Opinion
For one another
Victims have recently formed a common platform to address their transitional justice concernsRam Kumar Bhandari
Eight years after the end of the armed conflict, there are still no signs of addressing the myriad violations perpetuated during the war. Conflict victims continue to suffer and there is still insufficient public acknowledgement of the needs and challenges victims face. Simultaneously, victims remain largely excluded from the policy-making process and the ongoing transitional justice debate, which takes place largely in Kathmandu, driven by the elite and controlled by political leaders as well as state officials.
Motivated by this exclusion and by the victims’ desire to become change-makers in the conflict transformation process, existing victims’ groups and their leaders have come together in an effort to create a common national strategy that will drive Nepal’s transitional justice process and refocus it from a victims’ perspective.
Victims’ groups have long understood the need to create a common platform that would bring representatives and families together and facilitate the development of victims’ expertise to ensure their capacity to act in any process meant to address violations that happened during the conflict.
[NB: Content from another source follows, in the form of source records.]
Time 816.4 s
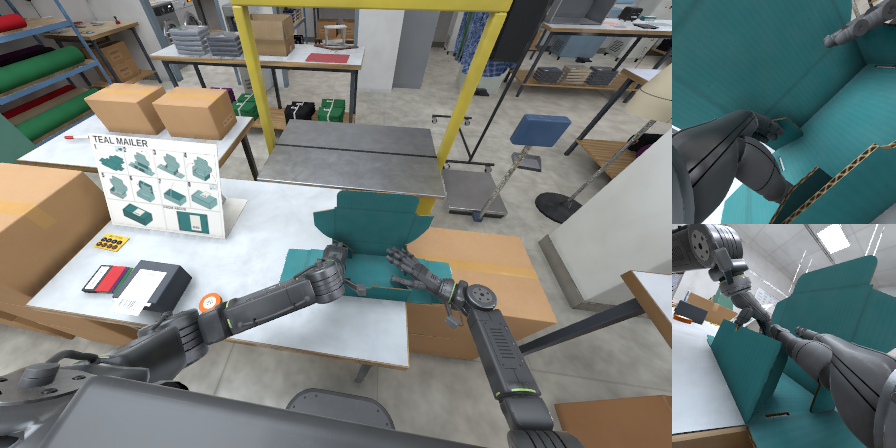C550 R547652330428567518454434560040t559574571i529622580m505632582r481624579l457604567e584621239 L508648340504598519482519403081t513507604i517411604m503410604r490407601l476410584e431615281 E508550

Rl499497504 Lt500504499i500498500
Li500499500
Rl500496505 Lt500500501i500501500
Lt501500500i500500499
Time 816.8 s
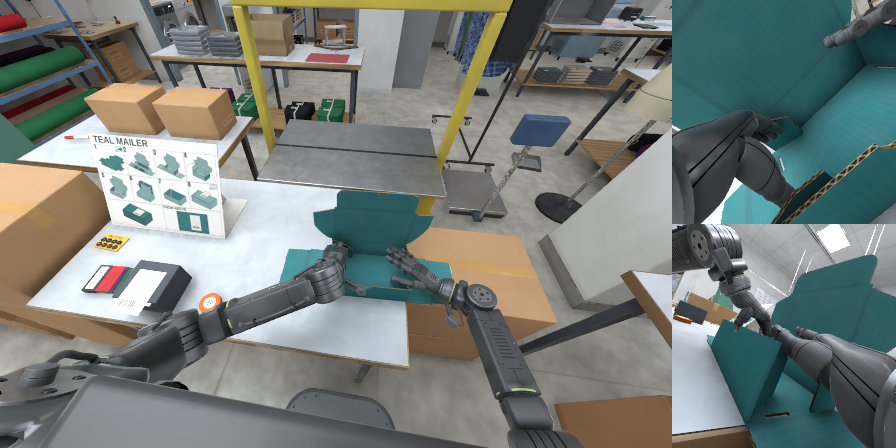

The Victims’ Common Platform aims to create a more relevant and sustainable transitional justice process, one that works first and foremost for the people of Nepal, and among them for those most affected by the conflict. The groundwork will be laid for a stronger victims’ campaign characterised by the participation of victims.
Speaking for themselves
Realising the need for a unified forum for victims’ groups, the United Nations Residential Coordinator’s Office (UNRCO) expressed its commitment to the victim-centred process and by doing this, conveyed a positive message for further engagement and collaboration to strengthen victims’ initiatives. The agenda put forward by the Victims’ Common Platform envisages a regular consultation and engagement within victims’ groups as well as a series of meetings with the UNRCO. It is high time to work with an approved Victims’ Common Platform, designed by victims for the victims, in a coordinated effort to address transitional justice holistically. This victims-led initiative will create a foundation for sustained peace and restore victims’ dignity.
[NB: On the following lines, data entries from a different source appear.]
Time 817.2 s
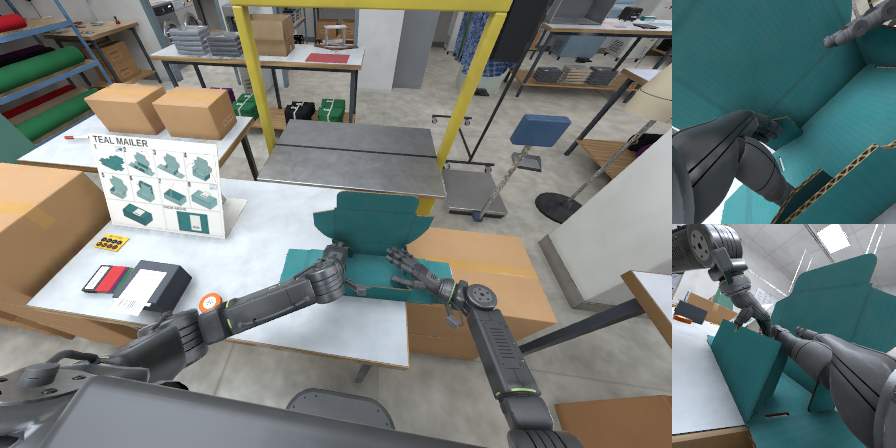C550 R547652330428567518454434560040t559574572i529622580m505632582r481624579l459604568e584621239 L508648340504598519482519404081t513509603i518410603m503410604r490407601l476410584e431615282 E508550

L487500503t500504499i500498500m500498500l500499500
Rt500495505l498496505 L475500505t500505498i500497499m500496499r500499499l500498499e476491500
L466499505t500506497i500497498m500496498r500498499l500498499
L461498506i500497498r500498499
Over the past eight years various non-governmental agencies have used victims for project implementation.Furthermore, the state and political parties have manipulated victims for their political objectives. All these actors failed to address the victims’ needs and demands. They instead played a role in dividing victims’ groups and prevented the formation of a more coherent victims’ movement.
The successful creation of the Victims’ Common Platform, therefore, is an important step, both symbolically and in practice, towards changing the course of Nepal’s transitional justice process and towards challenging the traditional power structures governed by the elite.
Working on consensus
Victims’ groups are developing a strategy based on common understanding as well as on consensus, enhancing mutual confidence and collaboration. To begin with, the Victims’ Common Platform will focus on concerns of advocacy, on collective programmes to support victims’ organisations and families on a local level, and on capacity building for the victims’ leaders and families to empower them to lead the process in a bottom-up approach. The alliance of victims’ groups is willing to run the Transitional Justice Resource Centre, breathe new life into it after its failed approaches in the past, and intervene in the policy debate as a national common voice of the victims.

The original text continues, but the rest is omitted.